Das giftige Erbe der niedersächsischen Erdöl- und Erdgasförderung hat womöglich zu Krebserkrankungen im Umfeld der Bohrstellen geführt. Das ist das Ergebnis einer Befragung in der Samtgemeinde Bothel (Kreis Rotenburg). „Die räumliche Nähe des Wohnortes zu Bohrschlammgruben gibt einen Hinweis auf einen möglichen Zusammenhang“, teilte kürzlich der Landkreis mit. Der Verdacht hat Bedeutung über die Region hinaus. Hunderte solcher lange in Vergessenheit geratener Gruben im Land sollen untersucht und bei Bedarf saniert werden.

Von 1850 bis in die Sechzigerjahre des 20. Jahrhunderts war es üblich, dass der bei der Ölförderung anfallende Bohrschlamm in einer angrenzenden Grube verbuddelt oder als Deckschicht auf Hausmülldeponien gekippt wurde. Erst vor wenigen Jahren gerieten die ölhaltigen Rückstände als Gefahr für die Umwelt in den Blick. Es hatte sich gezeigt, dass sie unter anderem landwirtschaftlich genutzte Flächen verunreinigten und auch das Grundwasser gefährden könnten.

Ende 2015 vereinbarten das niedersächsische Umweltministerium und der Wirtschaftsverband Erdöl- und Erdgasgewinnung, die Stellen landesweit zu untersuchen. Die Energieindustrie übernimmt mit bis zu 5 Millionen Euro den Großteil der Kosten, einen Teil müssen die Kommunen tragen. „In Niedersachsen wurden 551 Standorte erfasst, bei denen der Verdacht auf eine Bohrschlammgrube besteht“, sagt eine Sprecherin von Umweltminister Stefan Wenzel (Grüne). Für 105 Standorte liegen demnach bisher Anträge vor, einige Untersuchungen laufen. Gefunden wurden unter anderem Benzol und Chloride.

Exxon: "In keiner Weise nachvollziehbar"

Ob die Altlasten die Gesundheit der Anwohner tatsächlich gefährden, ist bisher unklar. Rotenburgs Landrat Hermann Luttmann (CDU) regt an, dies nun über die Samtgemeinde Bothel hinaus genauer zu prüfen. Dort waren mit Unterstützung des Sozialministeriums Tausende Bürger befragt worden, nachdem bei Männern überdurchschnittlich oft Krebs aufgetreten war. „Eine deutliche Ausweitung des Untersuchungsgebiets auf im Idealfall alle Regionen mit Bohrschlammgruben ist zu diskutieren, um eine möglichst große Datenbasis für vertiefende epidemiologische Auswertungen zu erhalten“, meint Luttmann.

Das Sozialministerium, das mit dem Umwelt- und dem Wirtschaftsministerium in einer Arbeitsgruppe zusammenarbeitet, kündigte an, möglichst bald eine Folgestudie zu vergeben. „Hierbei muss überprüft werden, ob das, was bislang nur an einem ganz speziellen Ort festgestellt wurde, sich in größerem Zusammenhang wiederfindet“, sagt ein Sprecher von Sozialministerin Cornelia Rundt (SPD). Es sei sinnvoll, die Zusammenhänge auch im Umfeld anderer Bohrschlammgruben zu untersuchen.

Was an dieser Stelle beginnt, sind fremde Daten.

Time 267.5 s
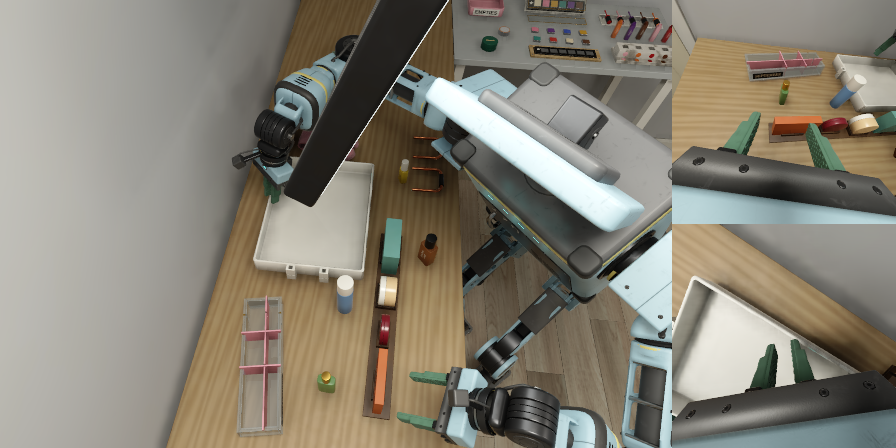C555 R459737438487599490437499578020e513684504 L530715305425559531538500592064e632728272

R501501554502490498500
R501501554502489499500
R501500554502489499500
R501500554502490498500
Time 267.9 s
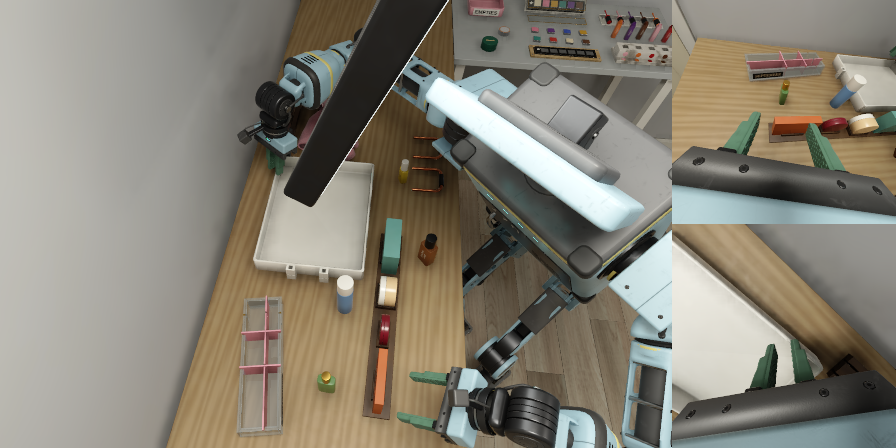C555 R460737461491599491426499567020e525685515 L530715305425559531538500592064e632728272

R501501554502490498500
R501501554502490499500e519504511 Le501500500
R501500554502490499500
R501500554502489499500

Ein Sprecher des Energieunternehmens Exxon Mobil bezeichnete die Mutmaßung des Kreises Rotenburg als „in keiner Weise nachvollziehbar“. Der Bundesverband Erdgas, Erdöl und Geoenergie dagegen zeigt sich erfreut, dass der Verdacht auf die Altlasten fällt und nicht auf aktuelle Bohrungen: „Das ist ein wichtiges Signal für die Branche und ihre Mitarbeiter, die immer wieder dem Verdacht ausgesetzt waren, die Erdgasförderung sei für erhöhte Krebsraten verantwortlich“, sagt Hauptgeschäftsführer Christoph Löwer.

Auch andere Ursachen möglich

Die Schlussfolgerung wird in der Region in Zweifel gezogen. „Die Unternehmen stehlen sich aus der Verantwortung“, meint Elke Twesten, Grünen-Landtagsabgeordnete aus Scheeßel (Kreis Rotenburg). Der alte „Umweltfrevel“ beim Bohrschlamm dürfe nicht davon ablenken, die Risiken der aktuellen Gasförderung in den Fokus zu nehmen.

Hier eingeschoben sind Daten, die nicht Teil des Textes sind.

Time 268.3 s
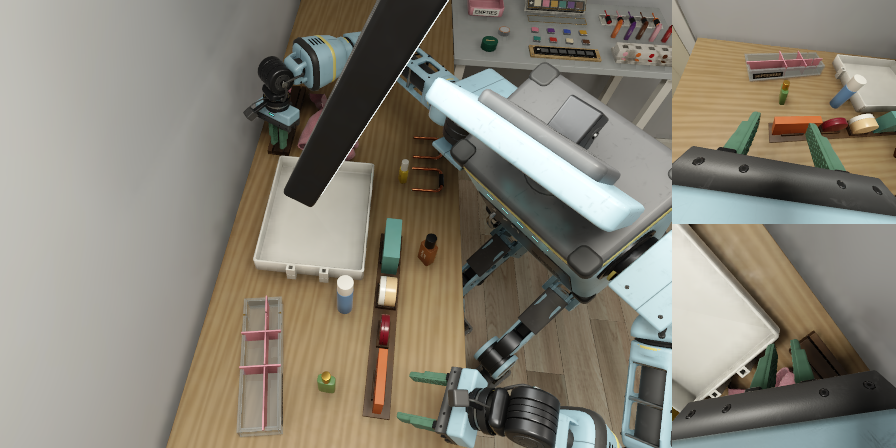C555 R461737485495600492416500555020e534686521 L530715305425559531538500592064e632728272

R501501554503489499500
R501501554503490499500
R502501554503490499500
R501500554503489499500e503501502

Rolf Lüdemann, Bürgermeister in Brockel in der Samtgemeinde Bothel, weist darauf hin, dass auch andere Faktoren als Krebsverursacher infrage kommen. Unter anderem sei bei der Befragung eine Verbindung mancher Erkrankter zu Holz verarbeitenden Betrieben zutage getreten: „Es gibt viele Fragezeichen“, stellt er fest.